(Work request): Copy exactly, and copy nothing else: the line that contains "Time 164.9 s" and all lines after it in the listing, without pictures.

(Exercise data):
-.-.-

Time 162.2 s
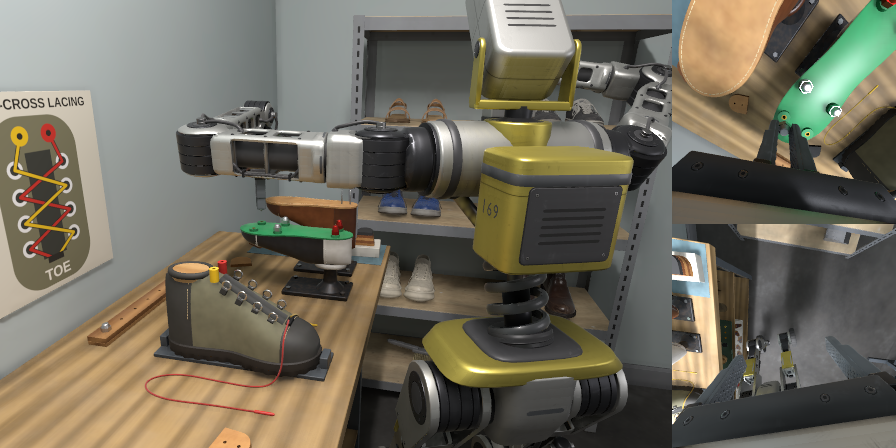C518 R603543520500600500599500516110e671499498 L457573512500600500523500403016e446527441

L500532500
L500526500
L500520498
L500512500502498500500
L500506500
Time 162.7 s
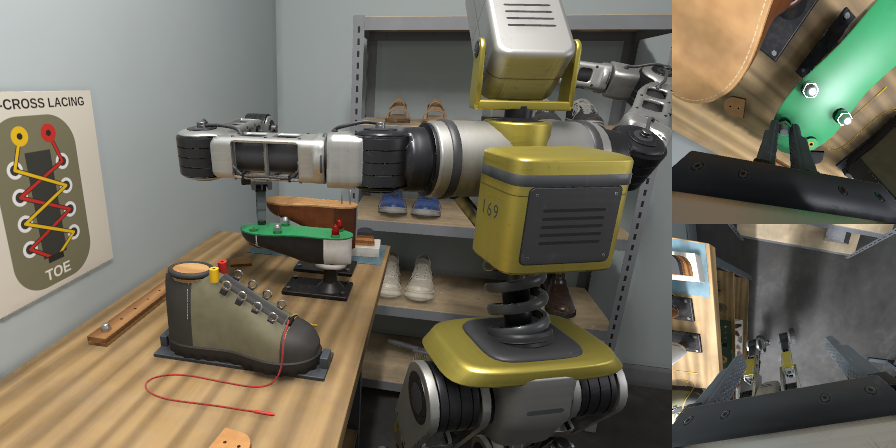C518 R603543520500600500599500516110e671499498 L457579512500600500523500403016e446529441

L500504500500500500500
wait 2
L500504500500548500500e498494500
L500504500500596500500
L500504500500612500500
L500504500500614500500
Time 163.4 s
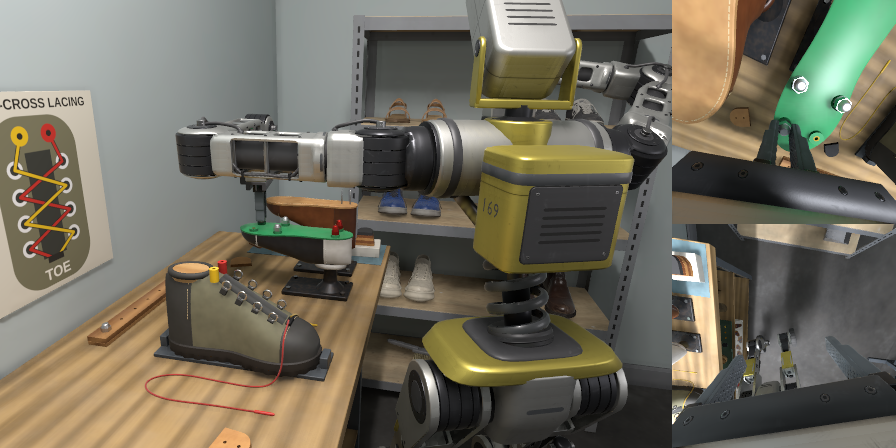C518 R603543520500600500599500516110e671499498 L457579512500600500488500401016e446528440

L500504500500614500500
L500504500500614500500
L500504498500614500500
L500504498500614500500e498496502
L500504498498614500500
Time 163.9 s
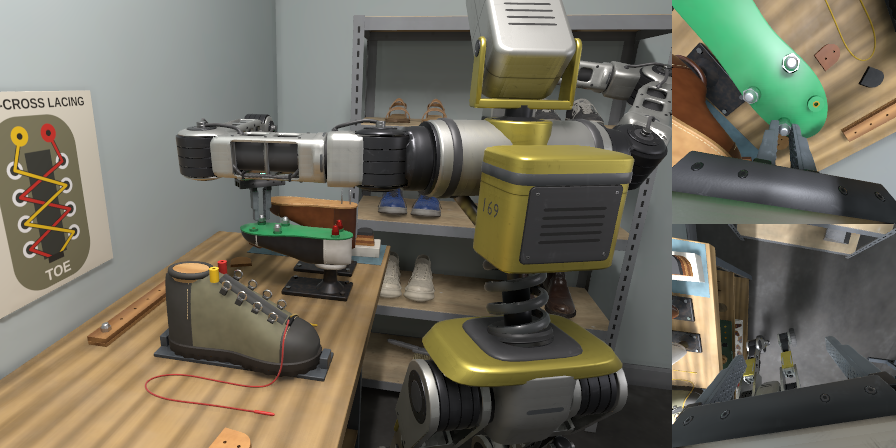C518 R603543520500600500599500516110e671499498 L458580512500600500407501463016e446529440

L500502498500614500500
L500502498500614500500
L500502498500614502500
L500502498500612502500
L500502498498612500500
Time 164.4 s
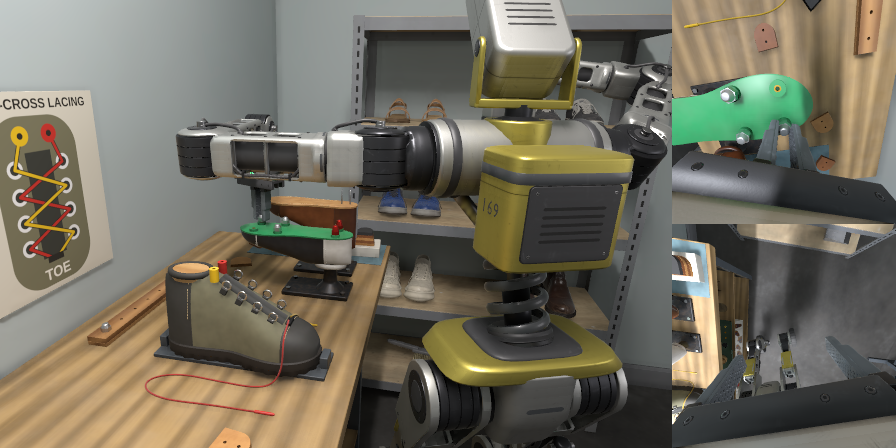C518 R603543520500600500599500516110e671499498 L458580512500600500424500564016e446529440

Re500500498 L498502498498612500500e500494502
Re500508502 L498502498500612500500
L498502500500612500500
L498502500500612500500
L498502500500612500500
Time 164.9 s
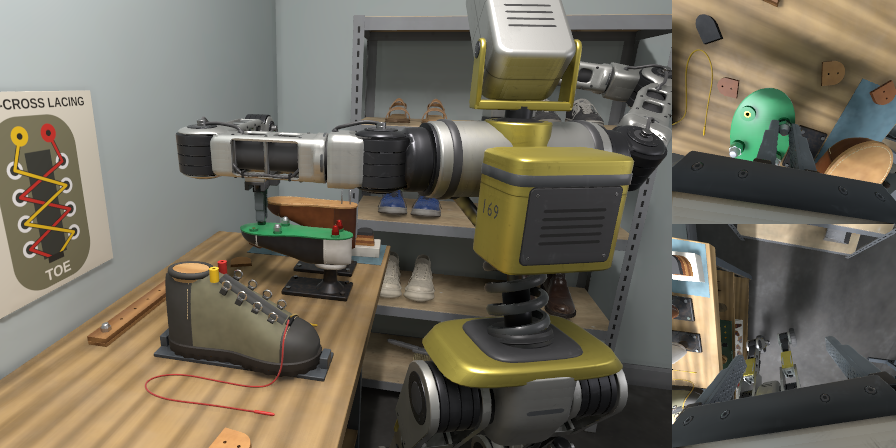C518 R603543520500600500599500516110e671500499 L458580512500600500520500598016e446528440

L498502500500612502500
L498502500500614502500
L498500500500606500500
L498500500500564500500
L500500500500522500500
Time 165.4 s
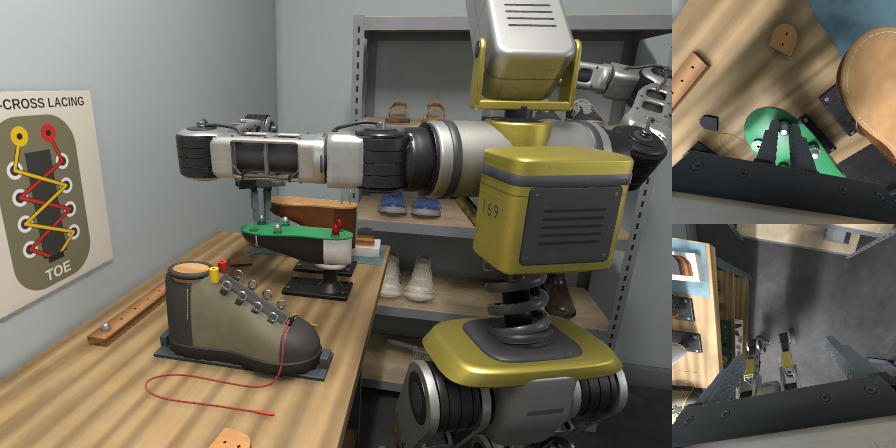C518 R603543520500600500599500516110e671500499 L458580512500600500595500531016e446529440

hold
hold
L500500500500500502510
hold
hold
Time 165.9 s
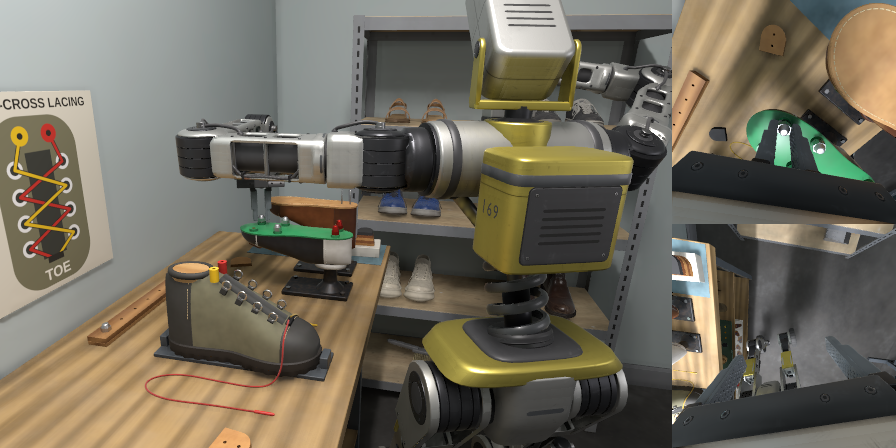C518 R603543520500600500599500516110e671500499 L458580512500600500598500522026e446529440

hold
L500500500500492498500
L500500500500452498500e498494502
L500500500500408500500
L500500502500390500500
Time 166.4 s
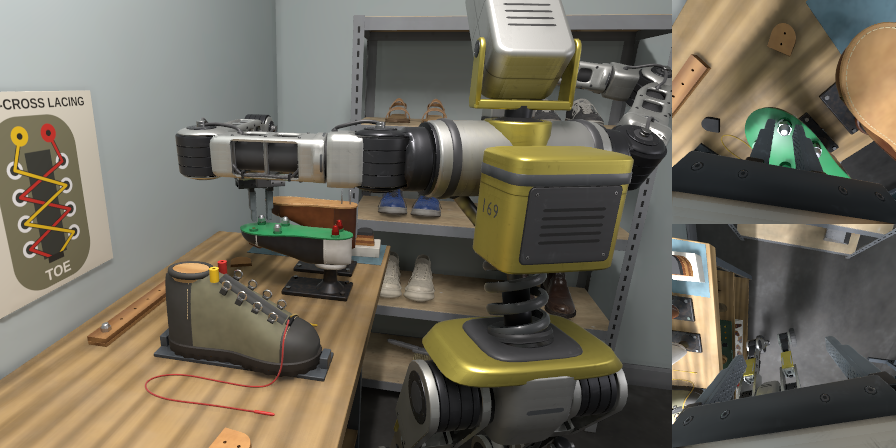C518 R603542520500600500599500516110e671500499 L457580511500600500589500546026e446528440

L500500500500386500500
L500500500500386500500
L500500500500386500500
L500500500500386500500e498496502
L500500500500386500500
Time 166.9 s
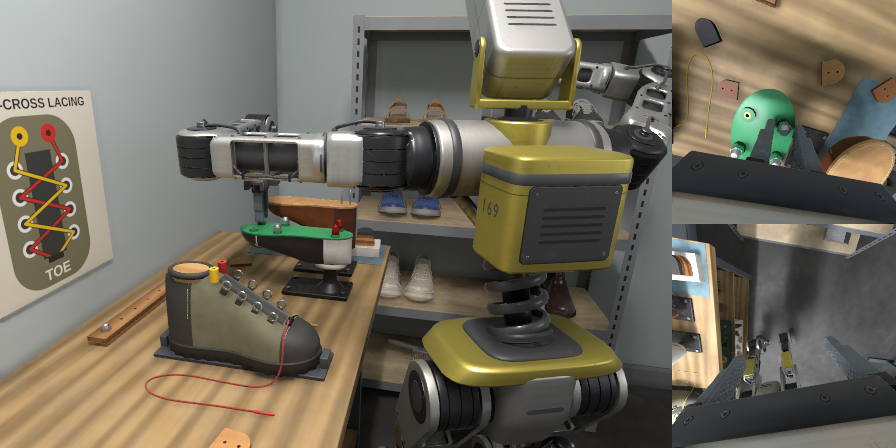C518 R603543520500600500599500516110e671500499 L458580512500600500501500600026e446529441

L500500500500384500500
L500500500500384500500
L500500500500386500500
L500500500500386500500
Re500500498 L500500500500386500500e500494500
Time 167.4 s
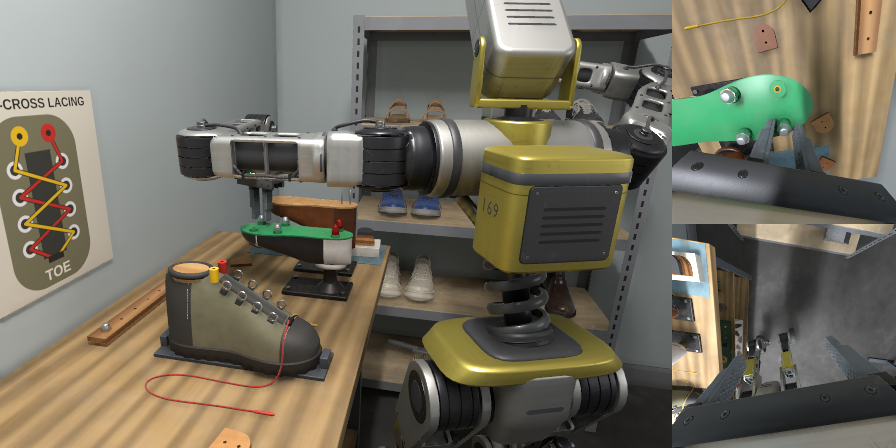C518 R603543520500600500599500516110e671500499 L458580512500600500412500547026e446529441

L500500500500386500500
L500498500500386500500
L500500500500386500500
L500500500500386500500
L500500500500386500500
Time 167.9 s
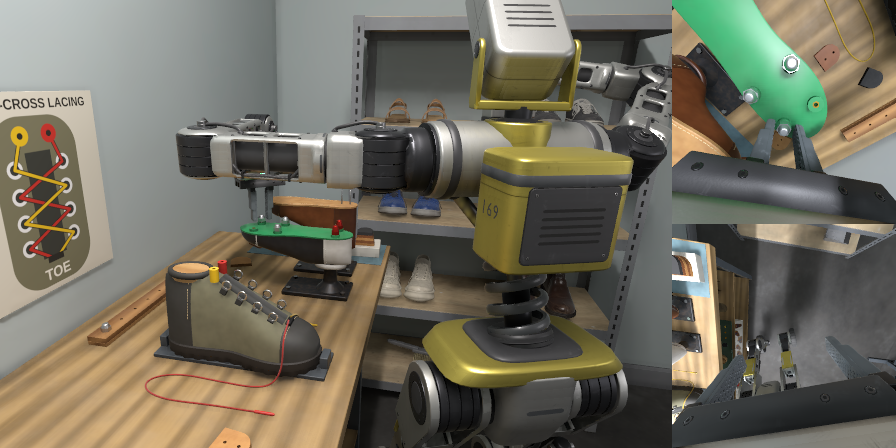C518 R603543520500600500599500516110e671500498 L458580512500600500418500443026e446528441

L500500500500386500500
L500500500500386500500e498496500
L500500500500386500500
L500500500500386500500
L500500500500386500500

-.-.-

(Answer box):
Time 164.9 s
C518 R603543520500600500599500516110e671500499 L458580512500600500520500598016e446528440

L498502500500612502500
L498502500500614502500
L498500500500606500500
L498500500500564500500
L500500500500522500500
Time 165.4 s
C518 R603543520500600500599500516110e671500499 L458580512500600500595500531016e446529440

hold
hold
L500500500500500502510
hold
hold
Time 165.9 s
C518 R603543520500600500599500516110e671500499 L458580512500600500598500522026e446529440

hold
L500500500500492498500
L500500500500452498500e498494502
L500500500500408500500
L500500502500390500500
Time 166.4 s
C518 R603542520500600500599500516110e671500499 L457580511500600500589500546026e446528440

L500500500500386500500
L500500500500386500500
L500500500500386500500
L500500500500386500500e498496502
L500500500500386500500
Time 166.9 s
C518 R603543520500600500599500516110e671500499 L458580512500600500501500600026e446529441

L500500500500384500500
L500500500500384500500
L500500500500386500500
L500500500500386500500
Re500500498 L500500500500386500500e500494500
Time 167.4 s
C518 R603543520500600500599500516110e671500499 L458580512500600500412500547026e446529441

L500500500500386500500
L500498500500386500500
L500500500500386500500
L500500500500386500500
L500500500500386500500
Time 167.9 s
C518 R603543520500600500599500516110e671500498 L458580512500600500418500443026e446528441

L500500500500386500500
L500500500500386500500e498496500
L500500500500386500500
L500500500500386500500
L500500500500386500500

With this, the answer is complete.